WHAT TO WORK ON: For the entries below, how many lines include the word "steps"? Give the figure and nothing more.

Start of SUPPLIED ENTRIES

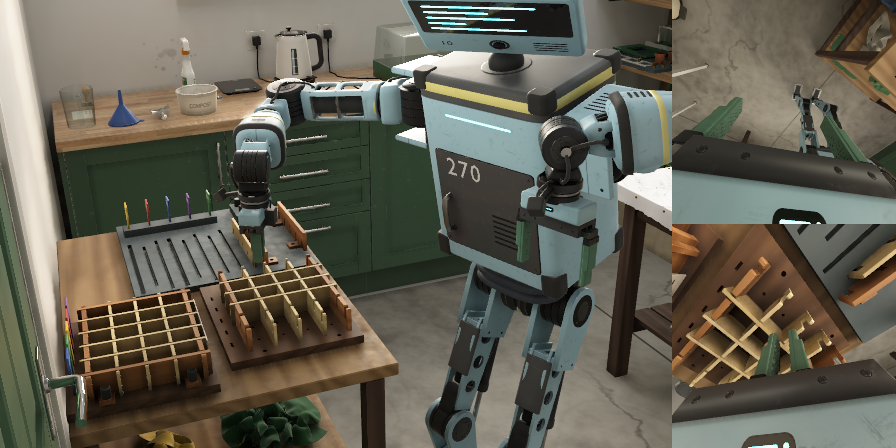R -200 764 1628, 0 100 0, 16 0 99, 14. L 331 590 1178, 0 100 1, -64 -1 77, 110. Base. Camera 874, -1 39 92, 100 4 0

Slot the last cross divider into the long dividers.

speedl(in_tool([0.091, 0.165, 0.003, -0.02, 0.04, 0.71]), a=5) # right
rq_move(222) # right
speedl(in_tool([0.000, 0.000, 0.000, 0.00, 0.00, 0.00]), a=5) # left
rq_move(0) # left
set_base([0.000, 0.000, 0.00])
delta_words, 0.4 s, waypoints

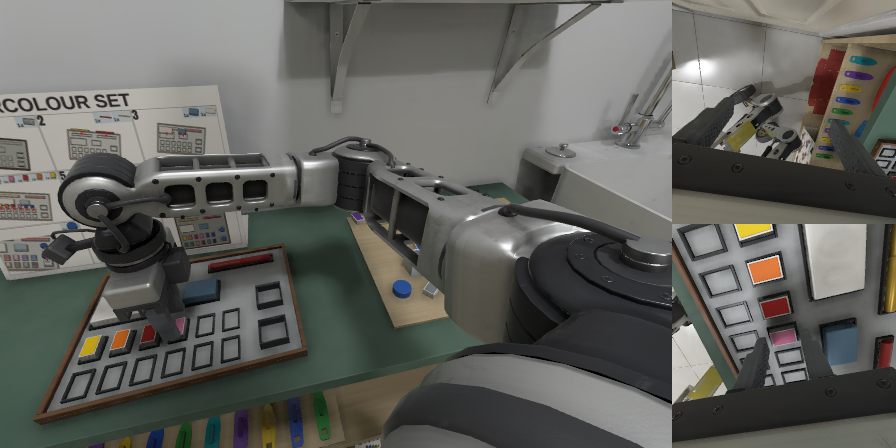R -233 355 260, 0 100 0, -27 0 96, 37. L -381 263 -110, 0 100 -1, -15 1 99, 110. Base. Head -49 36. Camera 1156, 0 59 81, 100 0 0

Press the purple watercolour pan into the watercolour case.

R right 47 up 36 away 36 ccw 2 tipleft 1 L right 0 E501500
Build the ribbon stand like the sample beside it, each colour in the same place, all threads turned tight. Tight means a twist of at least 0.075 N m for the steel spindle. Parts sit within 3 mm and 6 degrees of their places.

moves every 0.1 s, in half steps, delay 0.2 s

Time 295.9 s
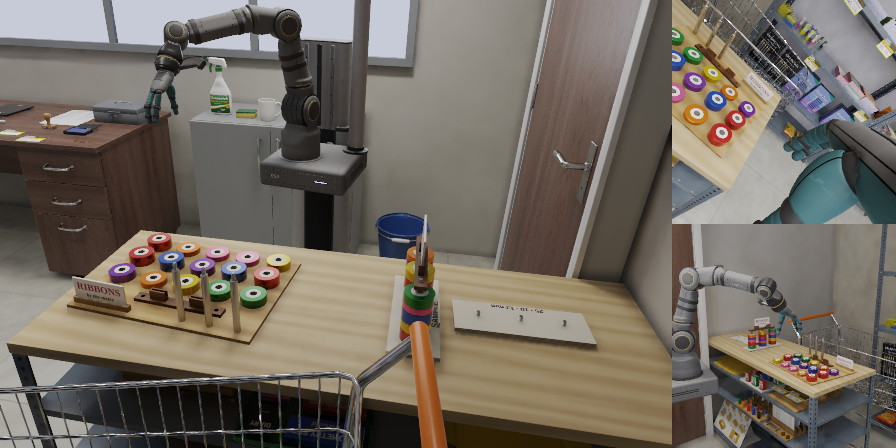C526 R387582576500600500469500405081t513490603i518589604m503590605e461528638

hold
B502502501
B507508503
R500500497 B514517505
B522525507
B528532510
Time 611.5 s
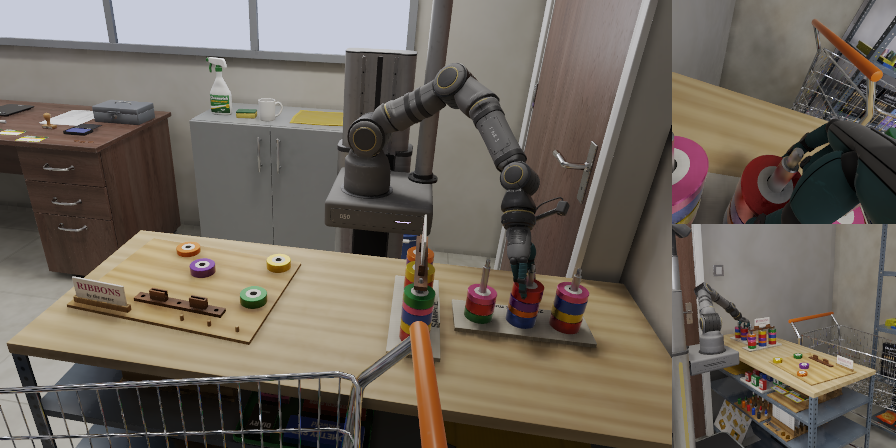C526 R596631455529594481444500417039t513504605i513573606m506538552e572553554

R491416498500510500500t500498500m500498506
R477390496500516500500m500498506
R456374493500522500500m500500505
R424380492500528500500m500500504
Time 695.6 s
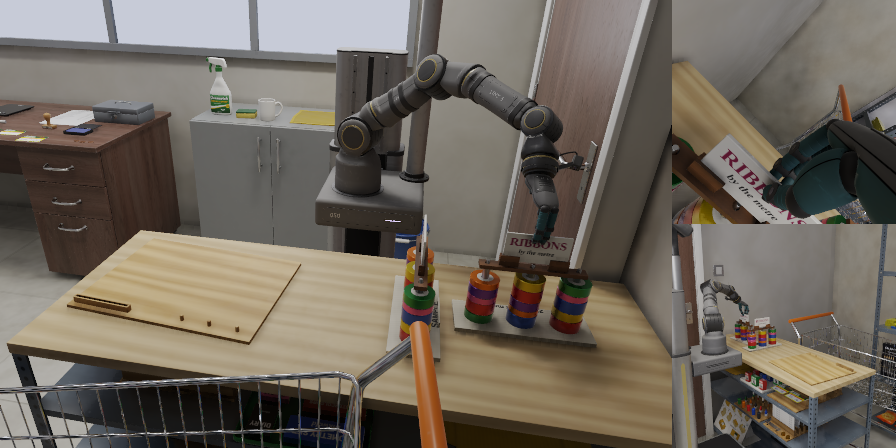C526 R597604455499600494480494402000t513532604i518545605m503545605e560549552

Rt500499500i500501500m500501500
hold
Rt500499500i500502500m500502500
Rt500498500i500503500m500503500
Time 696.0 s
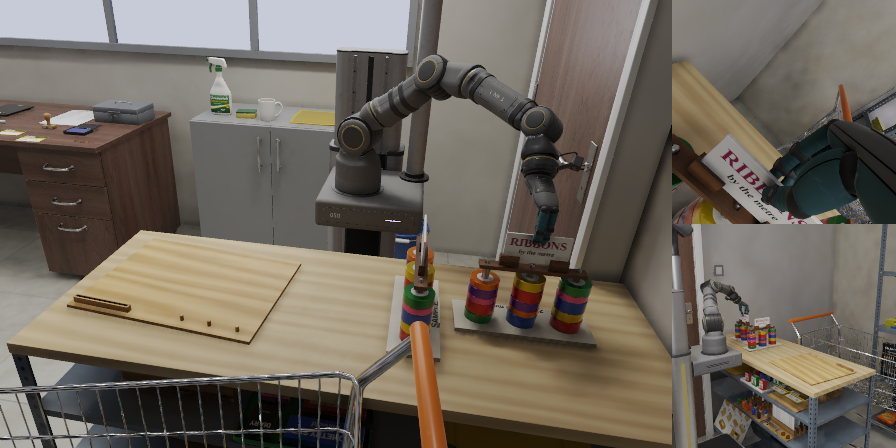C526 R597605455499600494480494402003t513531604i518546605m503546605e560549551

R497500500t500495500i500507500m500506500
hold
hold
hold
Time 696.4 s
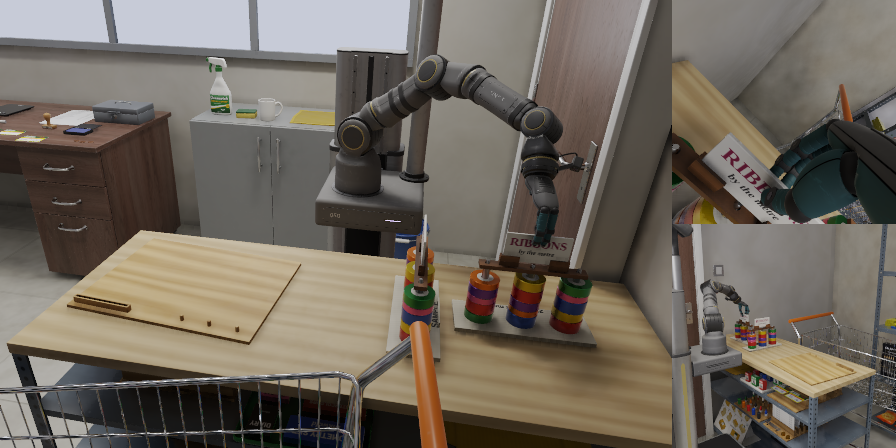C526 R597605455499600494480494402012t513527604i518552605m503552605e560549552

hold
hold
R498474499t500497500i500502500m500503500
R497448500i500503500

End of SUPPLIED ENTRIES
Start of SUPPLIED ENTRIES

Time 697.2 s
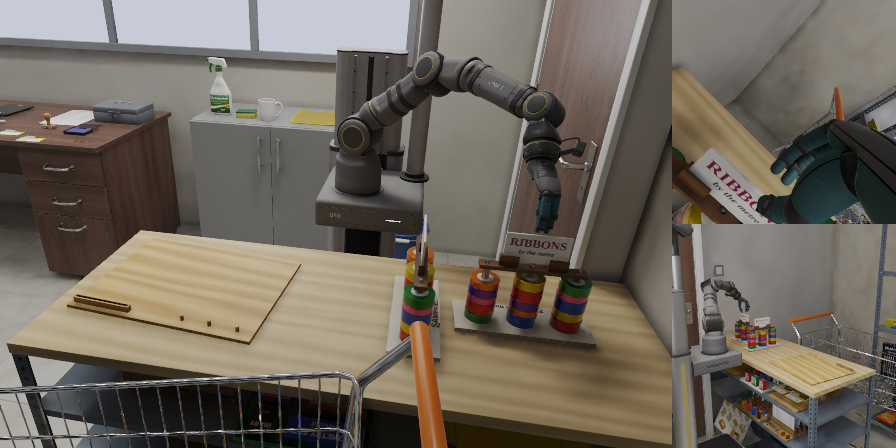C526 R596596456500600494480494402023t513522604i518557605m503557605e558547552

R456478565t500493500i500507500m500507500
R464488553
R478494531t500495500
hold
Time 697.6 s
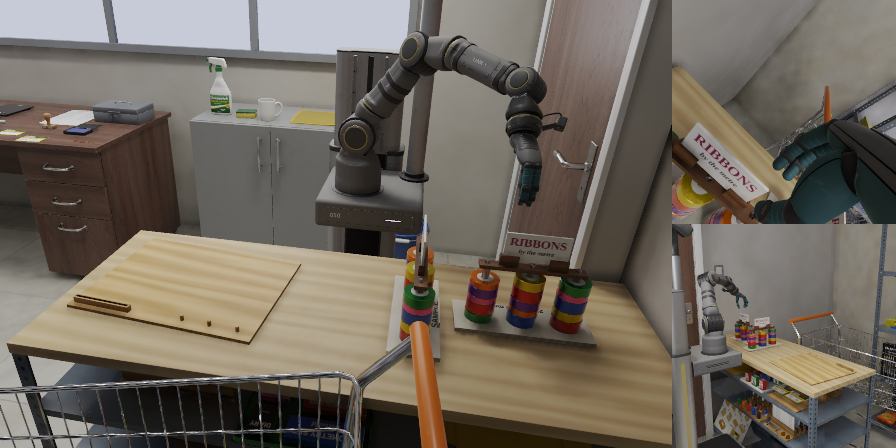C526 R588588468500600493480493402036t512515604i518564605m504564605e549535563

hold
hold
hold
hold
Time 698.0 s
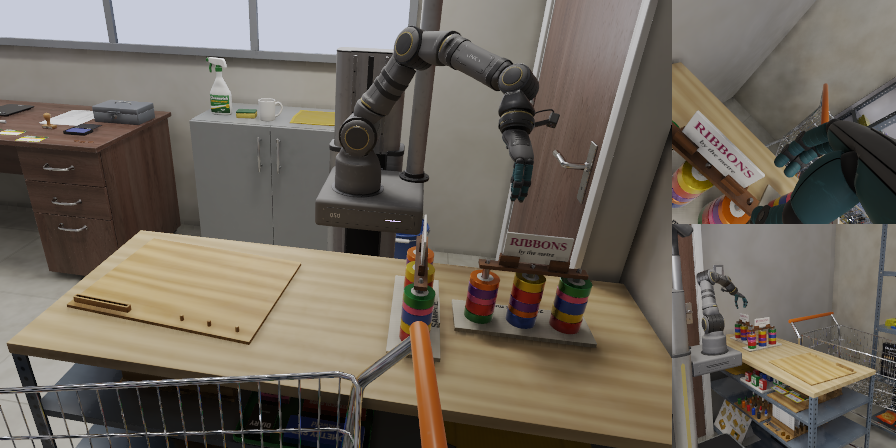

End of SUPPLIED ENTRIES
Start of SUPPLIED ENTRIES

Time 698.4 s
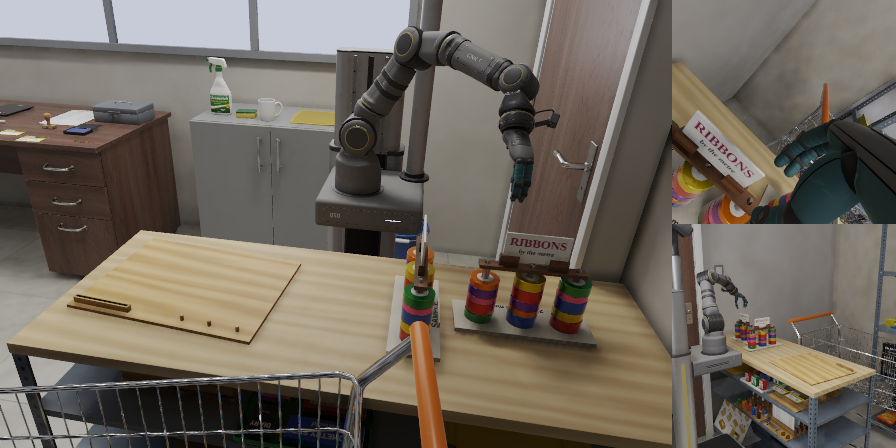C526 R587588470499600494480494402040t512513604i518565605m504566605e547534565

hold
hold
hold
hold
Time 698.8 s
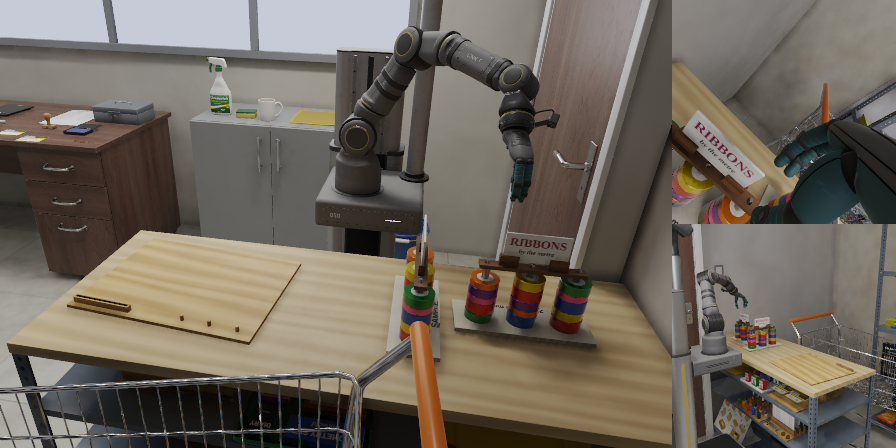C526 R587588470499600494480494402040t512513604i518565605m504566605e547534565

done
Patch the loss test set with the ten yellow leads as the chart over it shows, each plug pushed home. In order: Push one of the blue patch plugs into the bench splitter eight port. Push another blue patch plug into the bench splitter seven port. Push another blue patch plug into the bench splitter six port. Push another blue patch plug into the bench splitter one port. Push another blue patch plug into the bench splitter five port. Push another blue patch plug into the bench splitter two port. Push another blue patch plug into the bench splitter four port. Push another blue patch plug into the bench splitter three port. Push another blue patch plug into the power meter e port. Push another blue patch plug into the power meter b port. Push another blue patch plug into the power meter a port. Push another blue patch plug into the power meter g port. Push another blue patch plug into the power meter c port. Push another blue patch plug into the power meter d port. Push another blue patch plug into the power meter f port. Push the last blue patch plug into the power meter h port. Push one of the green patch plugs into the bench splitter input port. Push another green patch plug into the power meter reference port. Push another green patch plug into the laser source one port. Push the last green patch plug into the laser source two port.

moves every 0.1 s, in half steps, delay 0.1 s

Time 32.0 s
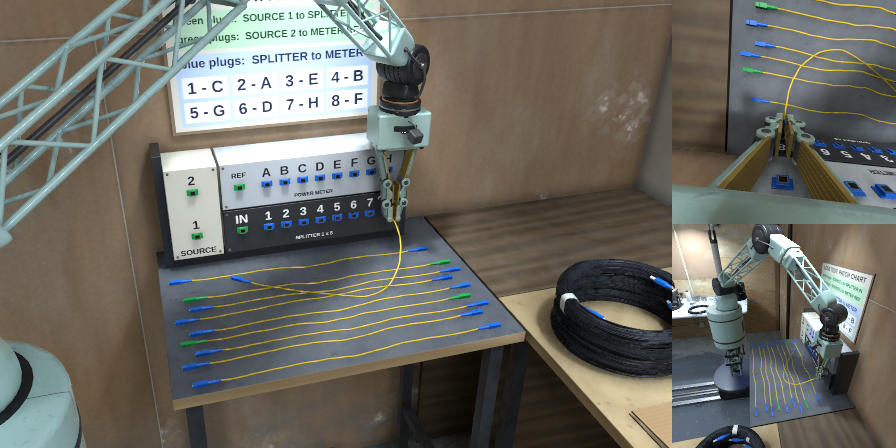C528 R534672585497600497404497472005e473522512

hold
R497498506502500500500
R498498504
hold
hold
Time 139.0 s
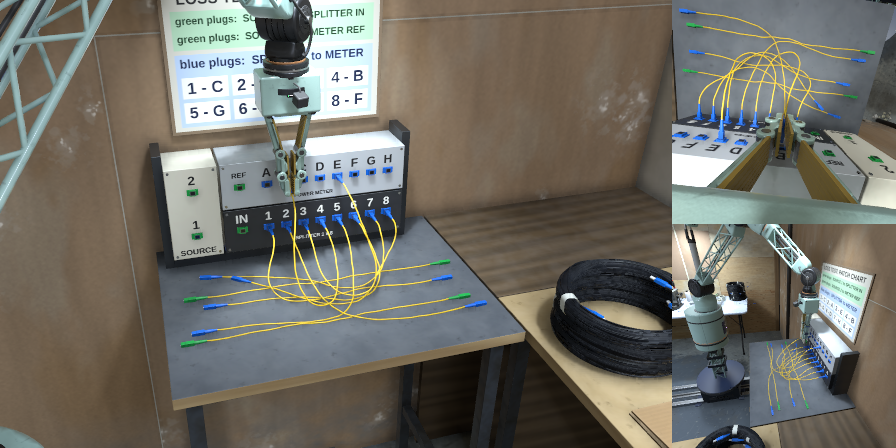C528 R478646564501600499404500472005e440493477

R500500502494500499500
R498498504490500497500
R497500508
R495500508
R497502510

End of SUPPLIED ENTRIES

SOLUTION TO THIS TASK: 2